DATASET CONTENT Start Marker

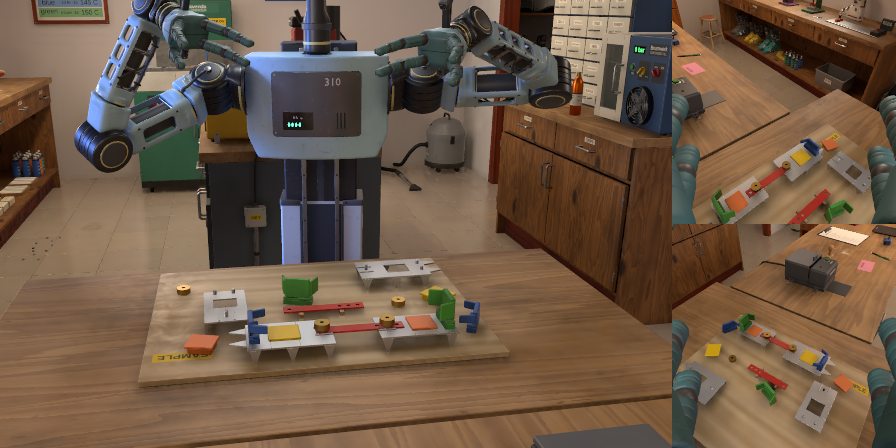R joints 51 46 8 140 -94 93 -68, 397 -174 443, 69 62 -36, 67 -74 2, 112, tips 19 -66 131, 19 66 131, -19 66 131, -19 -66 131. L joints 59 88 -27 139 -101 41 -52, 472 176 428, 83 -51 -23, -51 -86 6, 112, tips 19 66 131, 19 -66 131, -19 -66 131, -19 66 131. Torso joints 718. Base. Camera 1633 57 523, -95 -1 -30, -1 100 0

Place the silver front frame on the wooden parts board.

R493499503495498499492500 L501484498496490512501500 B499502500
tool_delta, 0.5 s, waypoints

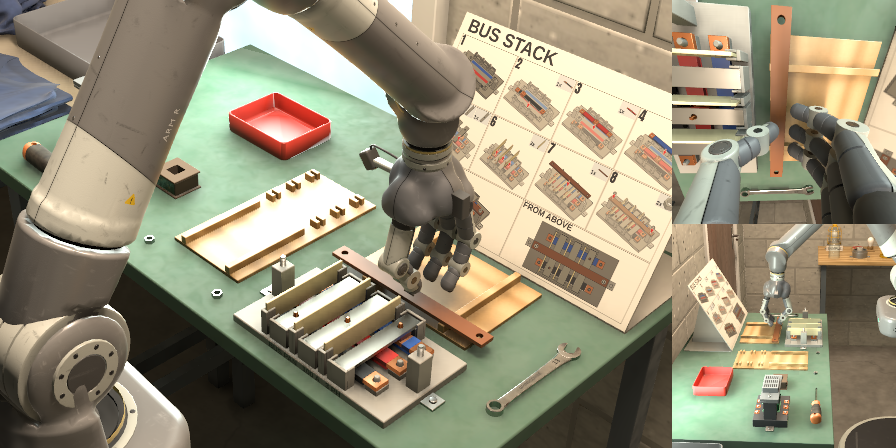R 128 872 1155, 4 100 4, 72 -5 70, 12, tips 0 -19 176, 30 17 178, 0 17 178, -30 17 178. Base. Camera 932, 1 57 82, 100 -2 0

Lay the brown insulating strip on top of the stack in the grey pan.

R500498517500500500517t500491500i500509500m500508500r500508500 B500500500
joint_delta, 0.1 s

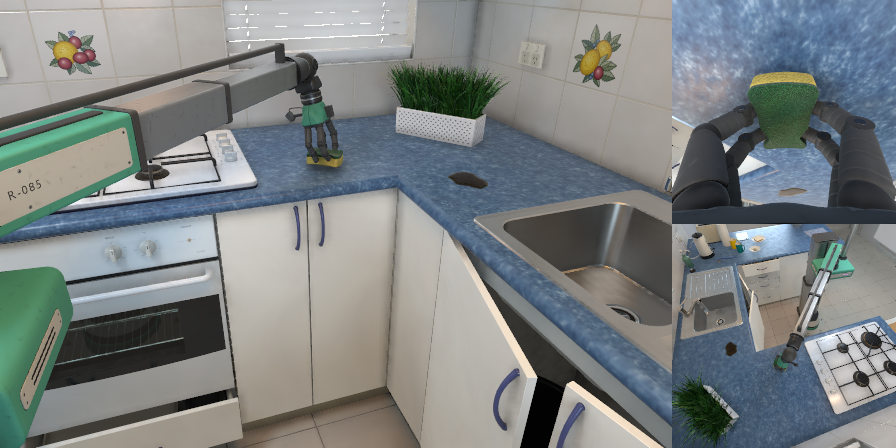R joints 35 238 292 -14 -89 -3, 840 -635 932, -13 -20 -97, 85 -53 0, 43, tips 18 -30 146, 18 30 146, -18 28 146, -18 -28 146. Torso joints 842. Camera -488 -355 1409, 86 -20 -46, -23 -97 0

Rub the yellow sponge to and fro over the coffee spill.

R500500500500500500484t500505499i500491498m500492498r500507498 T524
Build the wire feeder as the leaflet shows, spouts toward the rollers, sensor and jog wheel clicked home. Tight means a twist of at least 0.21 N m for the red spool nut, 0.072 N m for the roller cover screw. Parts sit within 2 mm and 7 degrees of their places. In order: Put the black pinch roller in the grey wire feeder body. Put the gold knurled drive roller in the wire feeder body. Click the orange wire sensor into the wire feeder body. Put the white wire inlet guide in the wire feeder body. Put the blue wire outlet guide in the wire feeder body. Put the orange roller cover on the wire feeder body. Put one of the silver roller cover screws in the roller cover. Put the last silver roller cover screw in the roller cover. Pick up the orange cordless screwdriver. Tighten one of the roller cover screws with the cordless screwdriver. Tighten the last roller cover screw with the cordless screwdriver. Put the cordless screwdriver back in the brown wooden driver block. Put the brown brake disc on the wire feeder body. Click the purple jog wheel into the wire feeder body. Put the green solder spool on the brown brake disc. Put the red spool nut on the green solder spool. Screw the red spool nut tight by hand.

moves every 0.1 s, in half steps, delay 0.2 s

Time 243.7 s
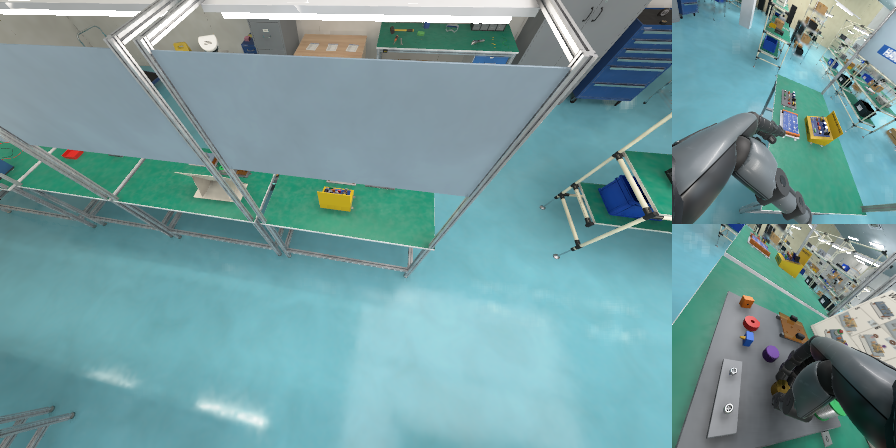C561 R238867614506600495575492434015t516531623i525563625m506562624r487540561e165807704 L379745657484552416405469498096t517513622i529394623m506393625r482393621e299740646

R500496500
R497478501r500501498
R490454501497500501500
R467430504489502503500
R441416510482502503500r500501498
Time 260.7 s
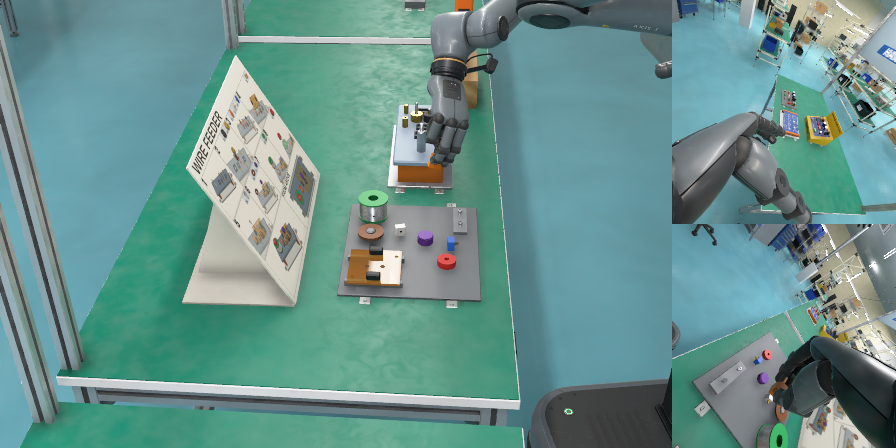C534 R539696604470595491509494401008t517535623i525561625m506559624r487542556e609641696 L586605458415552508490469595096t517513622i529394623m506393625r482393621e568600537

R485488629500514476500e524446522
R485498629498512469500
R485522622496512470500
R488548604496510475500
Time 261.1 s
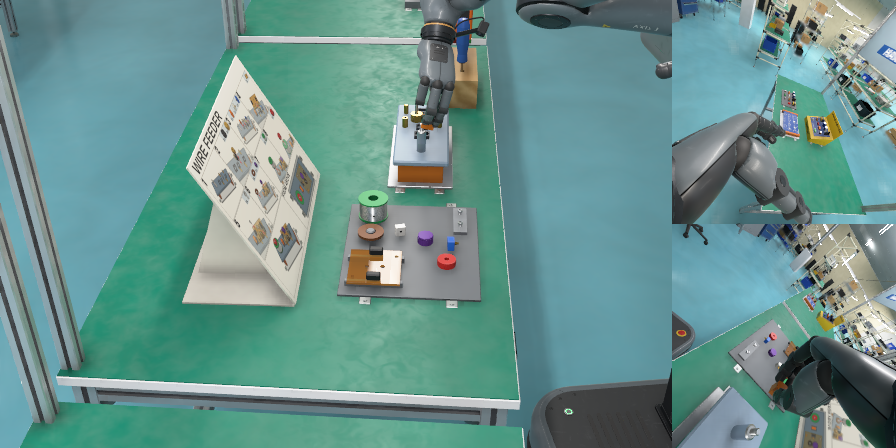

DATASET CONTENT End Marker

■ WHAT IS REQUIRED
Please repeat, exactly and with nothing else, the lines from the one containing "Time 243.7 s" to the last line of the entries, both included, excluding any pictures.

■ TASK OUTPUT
Time 243.7 s
C561 R238867614506600495575492434015t516531623i525563625m506562624r487540561e165807704 L379745657484552416405469498096t517513622i529394623m506393625r482393621e299740646

R500496500
R497478501r500501498
R490454501497500501500
R467430504489502503500
R441416510482502503500r500501498
Time 260.7 s
C534 R539696604470595491509494401008t517535623i525561625m506559624r487542556e609641696 L586605458415552508490469595096t517513622i529394623m506393625r482393621e568600537

R485488629500514476500e524446522
R485498629498512469500
R485522622496512470500
R488548604496510475500
Time 261.1 s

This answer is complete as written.